Lalu, saya membukakan sadel dan penutup bensin rodaku. Ia kemudian
bertanya tentang lokasi tujuanku lalu kujawab sambil menutup dangan ucapan
terima kasih sambil senyum lebar meski ia tak bisa melihatnya dengan jelas
karena senyum ini sedang tertutupi sebuah masker kain bermotif bunga.
Tapi, kurasa ia bisa melihat sepasang mata yang semakin
menyipit mengisyaratkan sedang tersenyum.

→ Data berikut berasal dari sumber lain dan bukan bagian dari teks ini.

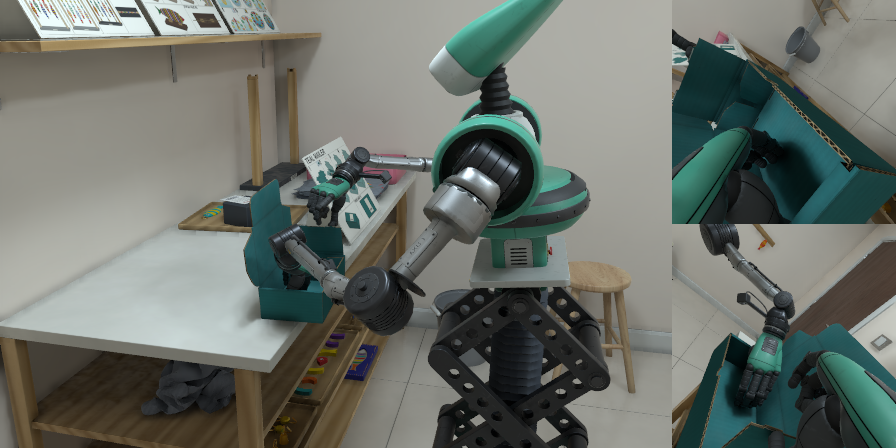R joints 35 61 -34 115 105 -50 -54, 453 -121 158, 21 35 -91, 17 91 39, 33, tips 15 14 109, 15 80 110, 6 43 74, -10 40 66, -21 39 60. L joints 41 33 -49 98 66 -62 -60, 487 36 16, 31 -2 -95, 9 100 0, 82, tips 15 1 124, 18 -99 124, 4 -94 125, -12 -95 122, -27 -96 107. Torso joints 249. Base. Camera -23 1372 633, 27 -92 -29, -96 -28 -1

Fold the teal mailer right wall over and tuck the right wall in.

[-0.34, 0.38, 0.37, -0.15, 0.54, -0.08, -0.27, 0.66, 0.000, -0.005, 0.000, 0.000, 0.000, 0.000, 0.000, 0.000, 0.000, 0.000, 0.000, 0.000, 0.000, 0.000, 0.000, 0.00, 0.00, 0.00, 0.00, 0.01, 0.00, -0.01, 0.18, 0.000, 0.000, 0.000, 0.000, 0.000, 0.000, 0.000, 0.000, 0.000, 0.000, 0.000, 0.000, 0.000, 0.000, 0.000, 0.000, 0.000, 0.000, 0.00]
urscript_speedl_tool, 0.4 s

Sayapun kembali melanjutkan perjalanan setelah membayar
dagangannya.
…
Hal-hal sederhana yang mengandung kebaikan-kebaikan kecil
seringkali luput dari rasa syukur kita.
Lalu, banyak fokus pada hal-hal kecil yang dikeluhkan dan
menghasilkan rasa sesak dalam dada. Benar saja, kita semestinya harus cerdas
bersyukur dan bodoh dalam mengeluh. Namun, ini memang bukan hal mudah meski
terlihat mudah. Setan, jin dan sejenisnya tak suka kalau readers full bersyukur
(selalu bersyukur setiap saat). Mereka akan mengacaukan otakmu lalu mengacaukan
rasa syukurmu. Hingga yang tersisa hanya keluhan yang berujung pada kemarahan
dan keputus asaan. Tentu, ini menjadi self reminder bagi readers terlebih lagi
si pengetik (Hayana).
Menjelang mencukupi seribu kata, saya mengingat masih ada
beberapa hal yang mesti dikerjakan. Hope, esok jari jemari ini masih bisa
mengetik seribu kata di hari esok dengan cerita sederhana tapi bermakna.
Ya, maknanya memang sederhana tapi semoga saja tetap menarik dan berfaedah.
Sekecil apapun faedahnya. Terima kasih telah membaca hingga tuntas J Salam Sejuk, @hayanaaa. [Tanete, 04 Agustus 2021 pukul 20.30 wita.